Select Restore from: Local PC > search/select the config file (.conf) > Upload > OK.
A confirmation message will be presented. Click OK to continue.
The
FortiGate will auto reboot.
The web page will time out. Refresh the web GUI and re-login.
Notice the hostname: FG-1 was reverted back and displayed in the web page tab and under Dashboard > Status > System Information.
Configuring Administrator Accounts
To configure a new user administrator profile with read-only access, go to System > Admin Profiles > Create New.
Notice there are two Admin Profiles created by default: prof_admin and super_admin.
Below are the Access Permissions in the prof_admin profile.
Below are the Access Permissions in super_admin profile.
Notice none of the Access Control Permissions are configurable (grayed out).
For the new Admin Profile, type a Name: Sec_Admin_Prof > optionally type a Comment > set all Access Control Permissions to: Read except for Security Profile: Read/Write > click OK.
Create a new administrator account and assign to the Admin Profile just created, go to System > Administrators > Create New > Administrator.
Notice the admin with Admin Profile: super_admin is created by default.
Type
the username: sec-admin > select Type: Local User > type Password:
fortinet (type twice to confirm and click the eye icon to view clear text
password) > select Administrator Profile: Sec_Admin_Prof > leave the
other settings in default (deselected) > click OK.
Logout the current admin account (upper right corner) and login using the new sec-admin account.
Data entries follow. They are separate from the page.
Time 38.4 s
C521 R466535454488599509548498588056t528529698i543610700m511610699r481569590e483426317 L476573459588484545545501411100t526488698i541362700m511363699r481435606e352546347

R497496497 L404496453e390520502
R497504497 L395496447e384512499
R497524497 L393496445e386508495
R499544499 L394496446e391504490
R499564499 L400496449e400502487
I explored the web GUI options and noticed it can only view (read-only) some of the FortiGate options, i.e. Interfaces, System Settings while some options are configurable (read-write), i.e. Hostname, Time zone, Security Profiles.
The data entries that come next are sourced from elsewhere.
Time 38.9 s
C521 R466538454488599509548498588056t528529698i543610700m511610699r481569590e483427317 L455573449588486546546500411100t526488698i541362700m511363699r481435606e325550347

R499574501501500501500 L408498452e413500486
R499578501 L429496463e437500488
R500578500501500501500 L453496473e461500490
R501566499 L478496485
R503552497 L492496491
You can restrict certain trusted subnets to manage the FortiGate. I was initially able to SSH from 192.168.1.140 (Cisco CSRv router).
CSRv#show ip interface brief
Interface IP-Address OK? Method Status Protocol
GigabitEthernet1 192.168.1.140 YES NVRAM up up
GigabitEthernet2 unassigned YES TFTP administratively down down
CSRv#ssh -l admin 192.168.1.160
Password:
FG-1 #
Login using the admin account, go to System > Administrators > select admin > click Edit (with pencil icon).
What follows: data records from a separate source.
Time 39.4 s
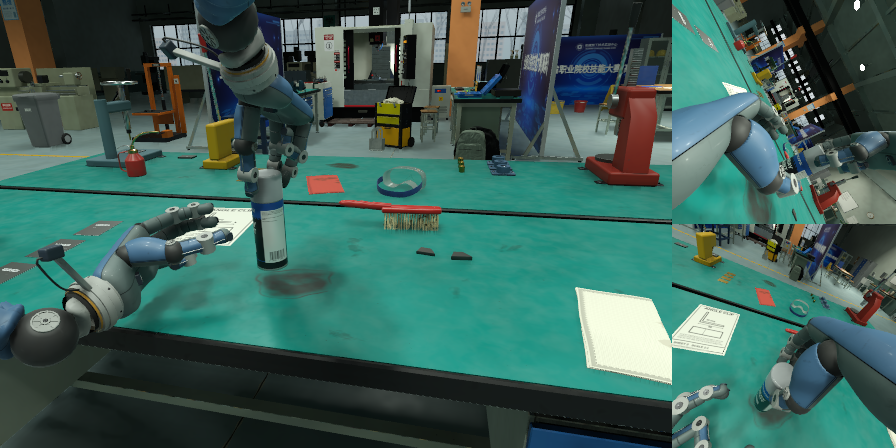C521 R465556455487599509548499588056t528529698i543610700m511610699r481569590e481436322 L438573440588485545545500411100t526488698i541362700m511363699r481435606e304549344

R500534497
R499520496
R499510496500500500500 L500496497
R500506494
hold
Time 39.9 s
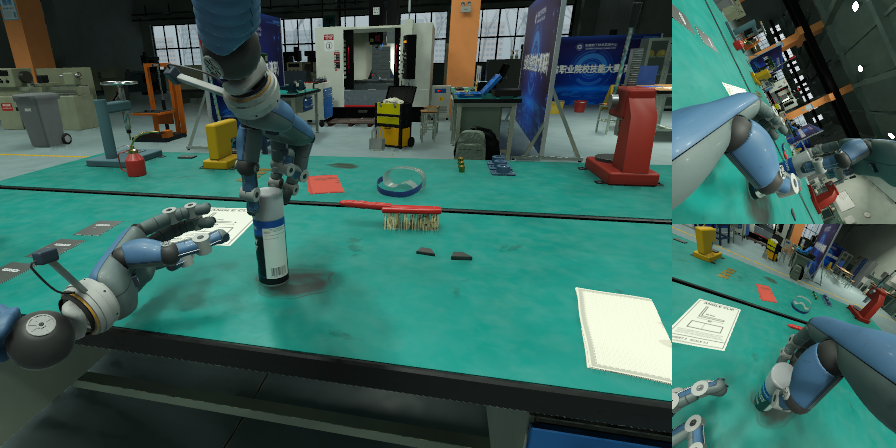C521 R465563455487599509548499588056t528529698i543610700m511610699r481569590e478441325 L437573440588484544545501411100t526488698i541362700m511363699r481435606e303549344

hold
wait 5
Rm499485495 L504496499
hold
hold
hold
Enable/toggle: Restrict login to trusted hosts > type Trusted Host 1: 192.168.1.100/32 (Windows 10) > click OK.
You can add more host IP or subnet by clicking the plus (+) icon.
I wasn't able to SSH from CSRv router afterwards.
CSRv#ssh -l admin 192.168.1.160
[Connection to 192.168.1.160 aborted: error status 0]
I added the CSRv IP address 192.168.1.140 via the FortiGate CLI.
FG-1 # config system admin
FG-1 (admin) # edit admin
FG-1 (admin) # set trusthost2 192.168.1.140/32
FG-1 (admin) # end
To view the current users, issue a get system info admin status command.
FG-1 # get system info
admin admin
FG-1 # get system info admin
ssh Show SSH status.
status Show logged in administrators.
FG-1 # get system info admin status
Index User name Login type From
Logged in users: 3
USERNAME TYPE FROM TIME
admin http 192.168.1.100 Mon May 3 19:29:15 2021
admin ssh 192.168.1.100 Mon May 3 19:40:26 2021
admin ssh 192.168.1.140 Mon May 3 19:41:49 2021
If you get an Evaluation license has expired error, just perform a factory reset and re-configure the FortiGate VM.
FG-1 # exec factoryreset // NO SPACE IN factoryreset
This operation will reset the system to factory default!
Do you want to continue? (y/n)y
Once the initial management interface and HTTPS access is configured, perform a configuration restore. Go to admin (upper right corner) > Configuration > Restore.
Select Restore from: Local PC > click Upload > select .conf file > click OK.
The FortiGate will auto reboot and will get disconnected. Just refresh the web browser after 5 minutes.